I'd learned to pay for the cheapest ticket and settle the difference at the add fare machine instead of trying to figure it out in advance, since I kept getting off early or switching over to another train provider early or late. At the Hakone staton, Chukoku no mori, this slightly backfired as there was no add fare machine and it was open access. It was alarming, feeling too stupid for the honor system. The hakone outdoor museum was stellar. Usually I like to find unusual angles for photos but this setting was so balanced and lovely that anywhere you pointed the camera would be lovely.

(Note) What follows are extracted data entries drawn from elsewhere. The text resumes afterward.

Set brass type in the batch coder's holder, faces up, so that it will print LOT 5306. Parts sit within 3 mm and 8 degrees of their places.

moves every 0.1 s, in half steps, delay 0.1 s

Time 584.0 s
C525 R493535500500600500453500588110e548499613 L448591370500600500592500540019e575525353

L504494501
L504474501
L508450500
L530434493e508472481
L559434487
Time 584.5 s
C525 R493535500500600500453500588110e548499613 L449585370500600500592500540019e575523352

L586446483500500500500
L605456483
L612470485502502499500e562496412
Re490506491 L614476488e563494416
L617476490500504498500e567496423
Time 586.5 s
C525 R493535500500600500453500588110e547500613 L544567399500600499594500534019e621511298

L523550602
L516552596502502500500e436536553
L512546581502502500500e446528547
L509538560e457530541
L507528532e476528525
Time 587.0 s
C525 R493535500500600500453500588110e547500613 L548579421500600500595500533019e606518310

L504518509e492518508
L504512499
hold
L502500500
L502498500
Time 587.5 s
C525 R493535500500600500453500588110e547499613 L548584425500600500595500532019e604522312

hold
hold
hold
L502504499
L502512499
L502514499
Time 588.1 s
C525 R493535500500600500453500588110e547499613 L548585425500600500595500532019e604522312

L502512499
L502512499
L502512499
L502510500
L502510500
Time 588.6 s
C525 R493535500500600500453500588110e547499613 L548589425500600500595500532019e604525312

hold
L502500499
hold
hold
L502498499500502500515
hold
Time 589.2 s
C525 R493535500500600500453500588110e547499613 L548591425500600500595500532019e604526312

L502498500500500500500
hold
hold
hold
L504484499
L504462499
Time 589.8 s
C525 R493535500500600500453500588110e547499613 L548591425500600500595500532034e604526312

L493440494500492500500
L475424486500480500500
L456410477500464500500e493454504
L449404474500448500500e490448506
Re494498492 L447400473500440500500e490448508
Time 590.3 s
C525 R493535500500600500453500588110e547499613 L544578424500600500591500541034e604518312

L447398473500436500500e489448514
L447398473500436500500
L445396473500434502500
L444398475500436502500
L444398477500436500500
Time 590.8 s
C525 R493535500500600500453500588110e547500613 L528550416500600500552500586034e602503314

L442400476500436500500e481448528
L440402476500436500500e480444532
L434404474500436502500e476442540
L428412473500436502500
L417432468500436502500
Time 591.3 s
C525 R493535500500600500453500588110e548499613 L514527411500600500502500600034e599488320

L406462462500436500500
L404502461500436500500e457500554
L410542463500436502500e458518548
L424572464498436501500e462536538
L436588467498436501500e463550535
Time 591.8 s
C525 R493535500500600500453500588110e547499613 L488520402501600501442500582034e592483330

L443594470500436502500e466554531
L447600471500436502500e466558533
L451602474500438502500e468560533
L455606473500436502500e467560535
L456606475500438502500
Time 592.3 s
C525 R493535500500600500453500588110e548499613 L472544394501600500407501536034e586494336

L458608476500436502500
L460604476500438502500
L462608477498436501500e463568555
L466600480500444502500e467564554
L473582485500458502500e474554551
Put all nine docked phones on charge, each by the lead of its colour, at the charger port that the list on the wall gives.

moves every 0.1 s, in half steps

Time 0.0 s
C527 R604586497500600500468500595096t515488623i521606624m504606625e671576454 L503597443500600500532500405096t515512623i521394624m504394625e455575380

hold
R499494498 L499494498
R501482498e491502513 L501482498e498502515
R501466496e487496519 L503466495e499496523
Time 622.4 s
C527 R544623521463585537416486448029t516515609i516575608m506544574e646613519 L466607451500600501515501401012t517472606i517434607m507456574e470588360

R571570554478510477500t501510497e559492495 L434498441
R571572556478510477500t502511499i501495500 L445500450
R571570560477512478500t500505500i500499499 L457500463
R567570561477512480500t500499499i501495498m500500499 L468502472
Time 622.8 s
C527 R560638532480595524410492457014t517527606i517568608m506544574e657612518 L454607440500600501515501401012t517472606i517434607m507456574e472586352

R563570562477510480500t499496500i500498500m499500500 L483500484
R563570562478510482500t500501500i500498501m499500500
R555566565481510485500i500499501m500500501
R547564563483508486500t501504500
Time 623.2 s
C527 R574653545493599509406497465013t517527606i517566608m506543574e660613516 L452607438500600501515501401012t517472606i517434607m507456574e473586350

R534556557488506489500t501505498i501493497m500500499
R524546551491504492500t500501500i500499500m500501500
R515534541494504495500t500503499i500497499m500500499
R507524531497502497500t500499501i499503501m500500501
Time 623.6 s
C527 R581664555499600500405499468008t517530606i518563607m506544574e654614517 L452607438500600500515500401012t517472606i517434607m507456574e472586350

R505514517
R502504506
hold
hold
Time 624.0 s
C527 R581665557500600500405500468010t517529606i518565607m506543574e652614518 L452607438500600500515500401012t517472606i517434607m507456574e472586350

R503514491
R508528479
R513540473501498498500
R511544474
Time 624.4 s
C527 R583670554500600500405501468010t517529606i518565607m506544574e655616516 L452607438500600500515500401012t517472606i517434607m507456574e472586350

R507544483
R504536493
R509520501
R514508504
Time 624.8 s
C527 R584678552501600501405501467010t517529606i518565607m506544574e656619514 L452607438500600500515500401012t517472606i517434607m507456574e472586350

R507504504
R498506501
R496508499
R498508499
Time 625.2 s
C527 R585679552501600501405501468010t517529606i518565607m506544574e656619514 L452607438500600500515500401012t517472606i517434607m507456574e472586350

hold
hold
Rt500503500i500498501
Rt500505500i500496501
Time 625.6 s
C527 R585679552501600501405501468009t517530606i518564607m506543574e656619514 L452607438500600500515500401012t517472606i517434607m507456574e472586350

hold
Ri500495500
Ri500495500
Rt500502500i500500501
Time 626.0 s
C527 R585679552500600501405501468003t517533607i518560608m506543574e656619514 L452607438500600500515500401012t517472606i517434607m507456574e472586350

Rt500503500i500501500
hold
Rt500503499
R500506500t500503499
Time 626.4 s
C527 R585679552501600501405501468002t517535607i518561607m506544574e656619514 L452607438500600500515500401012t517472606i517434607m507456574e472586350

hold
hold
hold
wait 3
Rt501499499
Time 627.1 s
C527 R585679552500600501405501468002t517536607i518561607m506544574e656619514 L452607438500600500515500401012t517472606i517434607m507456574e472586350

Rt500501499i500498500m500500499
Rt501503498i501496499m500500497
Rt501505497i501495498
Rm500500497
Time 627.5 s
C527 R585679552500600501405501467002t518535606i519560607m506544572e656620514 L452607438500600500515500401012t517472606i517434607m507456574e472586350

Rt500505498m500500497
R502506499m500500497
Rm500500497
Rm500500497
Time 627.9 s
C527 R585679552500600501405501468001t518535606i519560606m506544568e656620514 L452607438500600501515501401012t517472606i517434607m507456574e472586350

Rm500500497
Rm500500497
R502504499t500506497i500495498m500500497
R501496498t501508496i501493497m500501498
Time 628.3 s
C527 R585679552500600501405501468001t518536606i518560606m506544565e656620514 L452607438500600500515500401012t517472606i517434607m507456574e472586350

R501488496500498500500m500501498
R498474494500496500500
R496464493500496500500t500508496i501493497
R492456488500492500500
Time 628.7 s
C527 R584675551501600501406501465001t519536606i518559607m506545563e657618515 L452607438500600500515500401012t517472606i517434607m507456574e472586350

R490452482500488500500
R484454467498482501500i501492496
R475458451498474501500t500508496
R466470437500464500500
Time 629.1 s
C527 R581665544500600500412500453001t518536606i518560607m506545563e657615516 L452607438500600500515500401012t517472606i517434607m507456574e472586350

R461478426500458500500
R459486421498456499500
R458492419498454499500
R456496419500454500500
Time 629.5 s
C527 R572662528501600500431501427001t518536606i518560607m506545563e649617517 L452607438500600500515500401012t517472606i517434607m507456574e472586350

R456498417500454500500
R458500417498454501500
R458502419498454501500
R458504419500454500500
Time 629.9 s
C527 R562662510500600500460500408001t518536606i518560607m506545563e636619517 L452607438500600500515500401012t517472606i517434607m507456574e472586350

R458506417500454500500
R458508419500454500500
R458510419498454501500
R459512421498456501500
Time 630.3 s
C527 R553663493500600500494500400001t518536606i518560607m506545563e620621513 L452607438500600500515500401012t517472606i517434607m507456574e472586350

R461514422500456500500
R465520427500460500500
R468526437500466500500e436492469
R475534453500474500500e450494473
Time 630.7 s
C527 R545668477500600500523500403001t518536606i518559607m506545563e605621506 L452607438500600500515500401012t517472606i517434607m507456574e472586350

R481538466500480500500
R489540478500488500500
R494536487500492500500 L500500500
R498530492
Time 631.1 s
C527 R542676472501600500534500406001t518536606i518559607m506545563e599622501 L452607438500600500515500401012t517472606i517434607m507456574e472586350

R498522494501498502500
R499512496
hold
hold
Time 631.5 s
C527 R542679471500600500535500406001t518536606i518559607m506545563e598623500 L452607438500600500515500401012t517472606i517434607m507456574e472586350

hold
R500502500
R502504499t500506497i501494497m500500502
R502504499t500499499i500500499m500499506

For example, this irrigation.
This was the jewel of everything, 6 or so stories of a double spiral staircase (one staircase for up, one for down) inside a stained glass window. I took hundreds of photos in here; it was an incredible space.
Here I am at the top.
The Hakone Open Air Museum had a long foot bath next to the cafe. It wasn't very hot, but I was charmed by the regularly spaced shoehorns. Honestly I should get one so I can step into my shoes instead of jamming my feet in and then unfolding the squashed down back.
This was for washcloths to go with the foot bath. As far as I know, I used the honor system just fine in this instance.
This was my favorite part of my trip. It was so restorative. There are all sorts of things I would still like to see, like the lake and the glass forest.